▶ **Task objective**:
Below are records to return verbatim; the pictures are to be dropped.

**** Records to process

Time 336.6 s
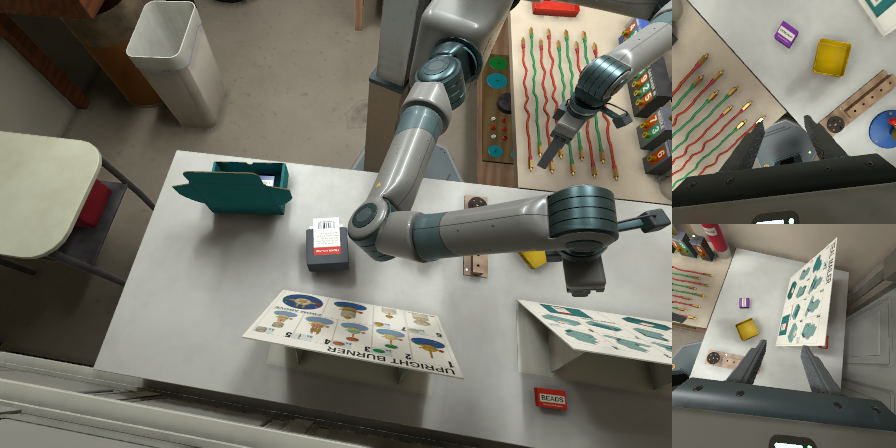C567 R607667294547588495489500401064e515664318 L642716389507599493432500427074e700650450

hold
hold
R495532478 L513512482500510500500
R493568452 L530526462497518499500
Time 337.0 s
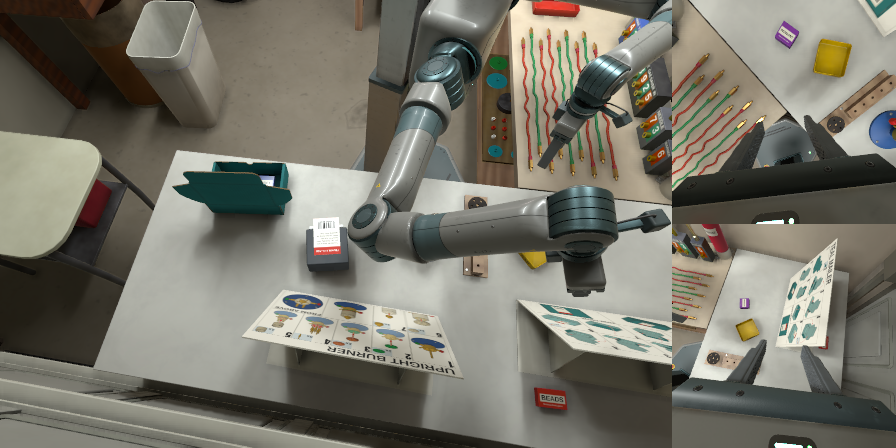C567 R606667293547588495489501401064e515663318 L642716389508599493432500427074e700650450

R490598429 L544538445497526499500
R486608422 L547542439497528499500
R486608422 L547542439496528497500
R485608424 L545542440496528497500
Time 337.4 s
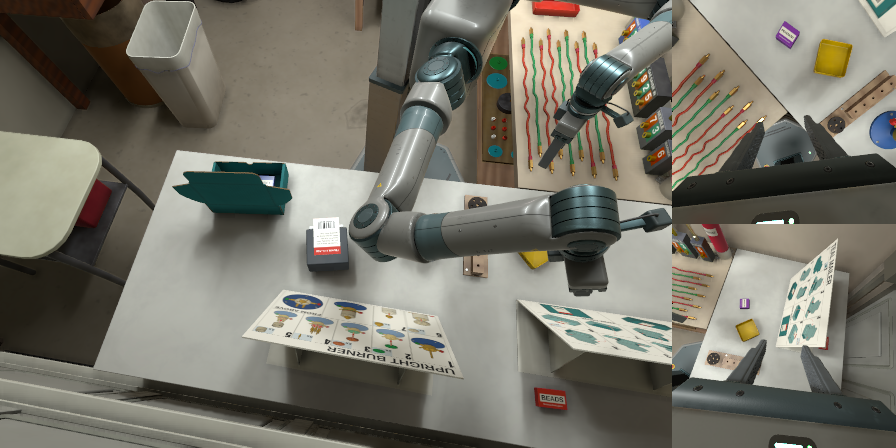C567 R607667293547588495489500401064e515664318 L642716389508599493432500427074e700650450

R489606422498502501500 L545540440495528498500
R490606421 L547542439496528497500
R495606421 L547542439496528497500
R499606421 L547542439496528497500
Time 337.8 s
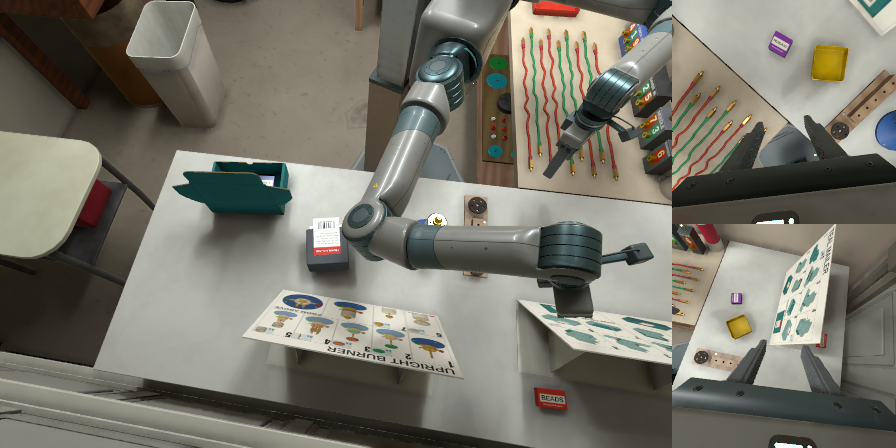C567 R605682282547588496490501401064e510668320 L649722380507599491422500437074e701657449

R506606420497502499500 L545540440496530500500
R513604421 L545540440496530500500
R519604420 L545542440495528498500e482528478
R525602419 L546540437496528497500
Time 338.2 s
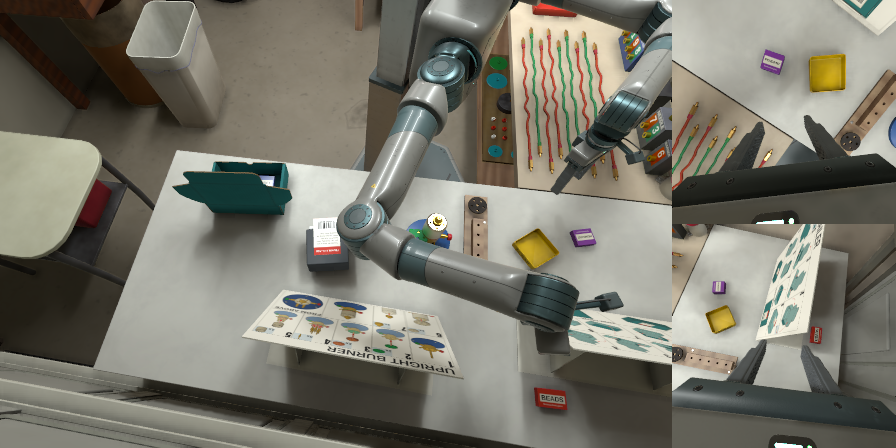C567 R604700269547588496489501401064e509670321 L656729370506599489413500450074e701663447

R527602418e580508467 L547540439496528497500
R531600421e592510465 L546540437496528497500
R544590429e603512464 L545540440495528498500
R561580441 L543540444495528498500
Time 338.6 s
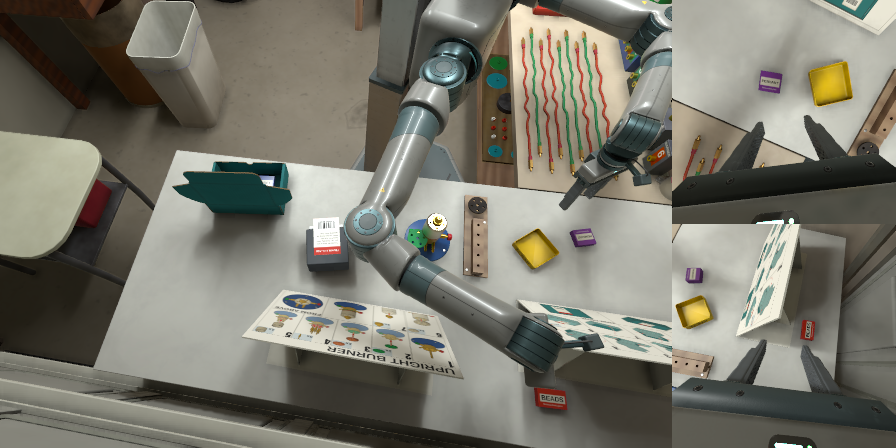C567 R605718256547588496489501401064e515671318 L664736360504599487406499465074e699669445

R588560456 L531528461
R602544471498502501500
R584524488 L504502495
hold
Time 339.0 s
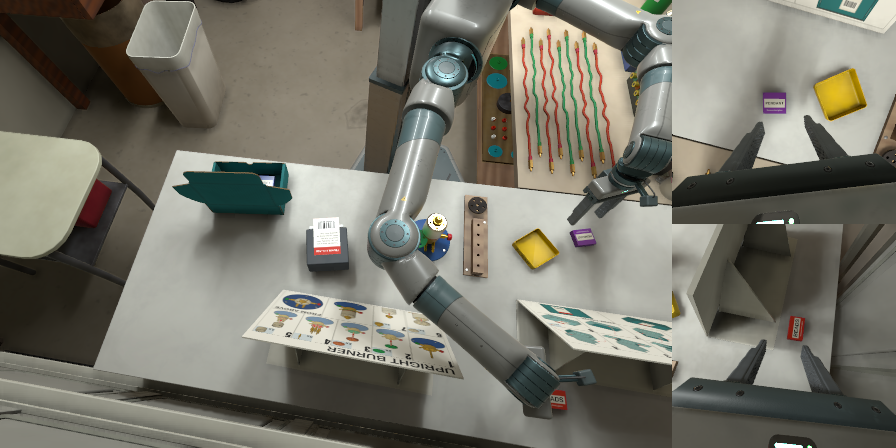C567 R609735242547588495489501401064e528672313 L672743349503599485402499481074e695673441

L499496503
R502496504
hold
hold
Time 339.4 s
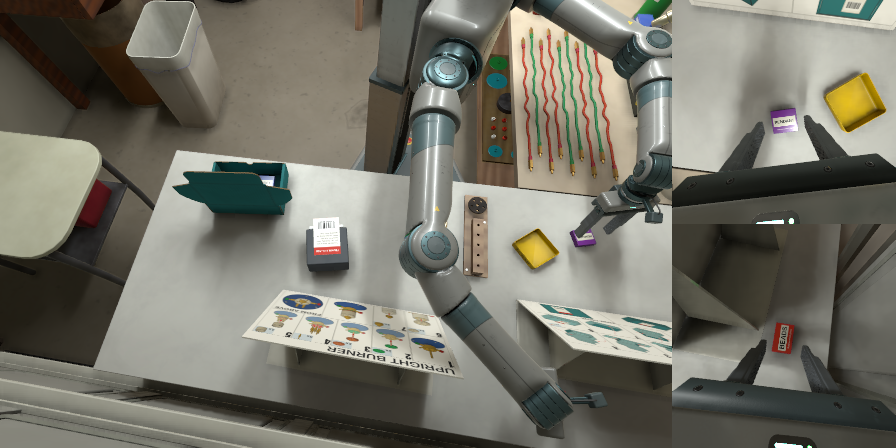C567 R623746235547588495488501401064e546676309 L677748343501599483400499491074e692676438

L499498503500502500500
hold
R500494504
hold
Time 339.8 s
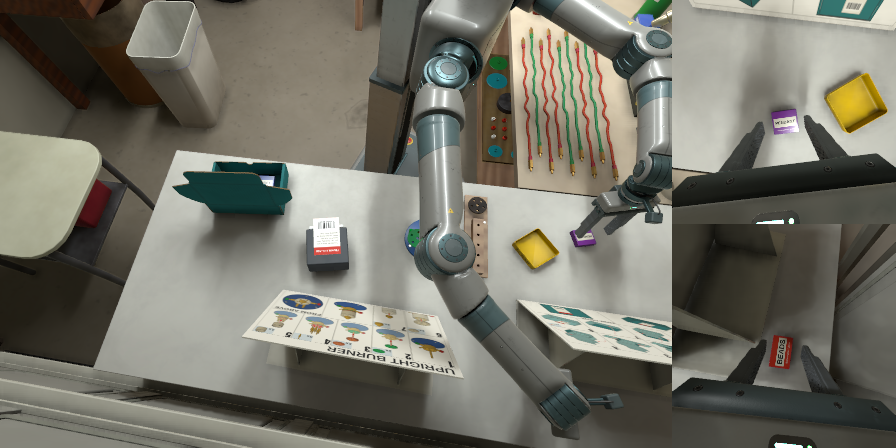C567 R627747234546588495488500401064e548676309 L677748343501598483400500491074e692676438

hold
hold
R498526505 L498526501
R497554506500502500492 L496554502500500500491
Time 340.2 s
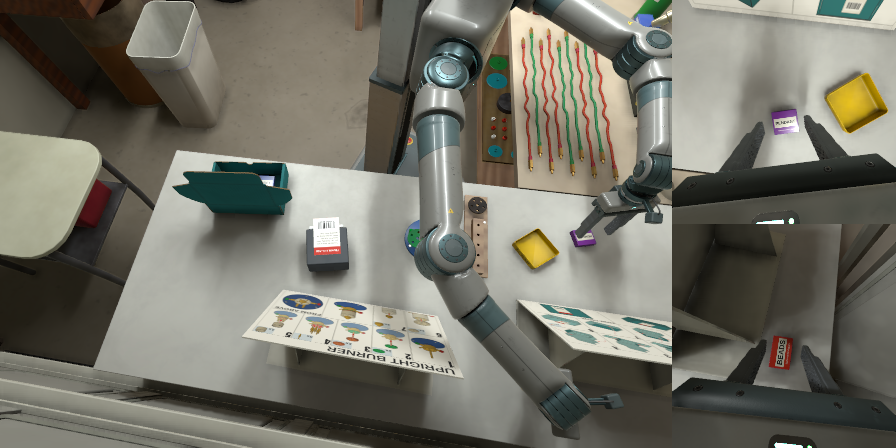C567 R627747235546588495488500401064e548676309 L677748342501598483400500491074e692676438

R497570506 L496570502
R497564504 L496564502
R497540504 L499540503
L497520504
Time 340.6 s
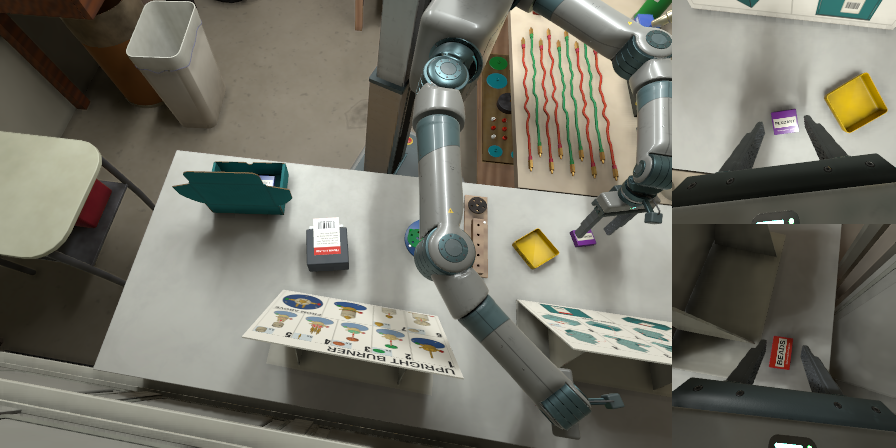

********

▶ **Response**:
Time 336.6 s
C567 R607667294547588495489500401064e515664318 L642716389507599493432500427074e700650450

hold
hold
R495532478 L513512482500510500500
R493568452 L530526462497518499500
Time 337.0 s
C567 R606667293547588495489501401064e515663318 L642716389508599493432500427074e700650450

R490598429 L544538445497526499500
R486608422 L547542439497528499500
R486608422 L547542439496528497500
R485608424 L545542440496528497500
Time 337.4 s
C567 R607667293547588495489500401064e515664318 L642716389508599493432500427074e700650450

R489606422498502501500 L545540440495528498500
R490606421 L547542439496528497500
R495606421 L547542439496528497500
R499606421 L547542439496528497500
Time 337.8 s
C567 R605682282547588496490501401064e510668320 L649722380507599491422500437074e701657449

R506606420497502499500 L545540440496530500500
R513604421 L545540440496530500500
R519604420 L545542440495528498500e482528478
R525602419 L546540437496528497500
Time 338.2 s
C567 R604700269547588496489501401064e509670321 L656729370506599489413500450074e701663447

R527602418e580508467 L547540439496528497500
R531600421e592510465 L546540437496528497500
R544590429e603512464 L545540440495528498500
R561580441 L543540444495528498500
Time 338.6 s
C567 R605718256547588496489501401064e515671318 L664736360504599487406499465074e699669445

R588560456 L531528461
R602544471498502501500
R584524488 L504502495
hold
Time 339.0 s
C567 R609735242547588495489501401064e528672313 L672743349503599485402499481074e695673441

L499496503
R502496504
hold
hold
Time 339.4 s
C567 R623746235547588495488501401064e546676309 L677748343501599483400499491074e692676438

L499498503500502500500
hold
R500494504
hold
Time 339.8 s
C567 R627747234546588495488500401064e548676309 L677748343501598483400500491074e692676438

hold
hold
R498526505 L498526501
R497554506500502500492 L496554502500500500491
Time 340.2 s
C567 R627747235546588495488500401064e548676309 L677748342501598483400500491074e692676438

R497570506 L496570502
R497564504 L496564502
R497540504 L499540503
L497520504
Time 340.6 s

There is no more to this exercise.